In 100 days, on Oct. 1, the next significant provision kicks in. On that day, those eligible can begin enrolling in insurance programs, with coverage beginning in January. You're eligible if you don't have insurance from your employer, or if that insurance costs too much—more than 9.5 percent of your income. Between now and then, the administration has a lot to accomplish.
There are, arguably, two big things that need to happen between now and October. The first is technical: The federal government needs to finish building the infrastructure that allows multiple government agencies to transmit information, determining whether an individual should qualify for tax subsidies. This is a really big lift that means connecting Health and Human Services, Treasury, Homeland Security and other agencies in a way that has never really happened before.
Also in the technical arena, the federal government needs to finish building the federal exchange, an online portal that most states will have their residents use to purchase health insurance. Fifteen states are also in the midst of putting finishing touches on the insurance markets they opted to run. [...]
There’s one other task on the Obama administration’s plate just as big as technological work, and that’s outreach. Even if the technological launch goes off without a hitch, that won’t be much good if no shoppers show up to the marketplace.
On the second issue, the non-profit Enroll America has launched an education and enrollment campaign, reaching out to churches, local assistance offices, anywhere people who might be eligible might turn up as well as launching a massive media campaign. That's obviously a pretty significant help. On the technical side, the
to-do list to make sure all those people being told about how to get in the program have a program to get into is huge. It includes making sure that the 17 states who are launching their own exchanges have final approval. Which means those 17 states have to have exchanges ready to start taking people on Oct. 1. In six states, the feds have to figure out a partnership with the state governments, all of which will vary. In 27 states, they have to set up the entire exchange.

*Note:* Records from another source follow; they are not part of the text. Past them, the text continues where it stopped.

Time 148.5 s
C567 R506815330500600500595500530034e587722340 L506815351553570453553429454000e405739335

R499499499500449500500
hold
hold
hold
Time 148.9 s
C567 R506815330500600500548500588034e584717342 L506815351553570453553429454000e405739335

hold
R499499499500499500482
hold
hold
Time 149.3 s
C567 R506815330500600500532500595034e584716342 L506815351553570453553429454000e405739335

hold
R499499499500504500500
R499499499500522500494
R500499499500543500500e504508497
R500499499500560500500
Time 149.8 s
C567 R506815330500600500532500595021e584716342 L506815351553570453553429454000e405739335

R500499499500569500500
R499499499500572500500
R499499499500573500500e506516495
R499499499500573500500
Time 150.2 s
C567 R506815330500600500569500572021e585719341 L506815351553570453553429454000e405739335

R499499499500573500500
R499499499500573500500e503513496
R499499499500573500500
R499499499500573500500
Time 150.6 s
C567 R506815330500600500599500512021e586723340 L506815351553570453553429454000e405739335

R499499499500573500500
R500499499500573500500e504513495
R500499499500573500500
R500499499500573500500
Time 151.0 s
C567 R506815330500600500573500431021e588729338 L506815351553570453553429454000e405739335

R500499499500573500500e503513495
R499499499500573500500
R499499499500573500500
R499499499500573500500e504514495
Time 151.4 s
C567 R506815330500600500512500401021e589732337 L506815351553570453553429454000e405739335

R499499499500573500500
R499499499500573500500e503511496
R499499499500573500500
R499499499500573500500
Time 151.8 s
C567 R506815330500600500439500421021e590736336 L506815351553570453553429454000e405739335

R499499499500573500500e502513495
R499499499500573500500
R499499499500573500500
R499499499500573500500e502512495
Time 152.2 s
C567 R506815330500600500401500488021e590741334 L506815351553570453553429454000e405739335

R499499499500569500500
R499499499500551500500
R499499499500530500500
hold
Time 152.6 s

That's just the beginning of the list. Sarah Kliff identifies another 40 or so. It's an awful lot of work to compress into 100 days, and much of it—thanks to Republicans—has been delayed and delayed because of litigation, because of defunding efforts, and because of just plain old obstruction at all levels. And that obstruction isn't likely to end, at least not from Republican states, since they are counting on Obamacare's first year being a fiasco to run on for 2014. In other words, it's going to be a long 100 days.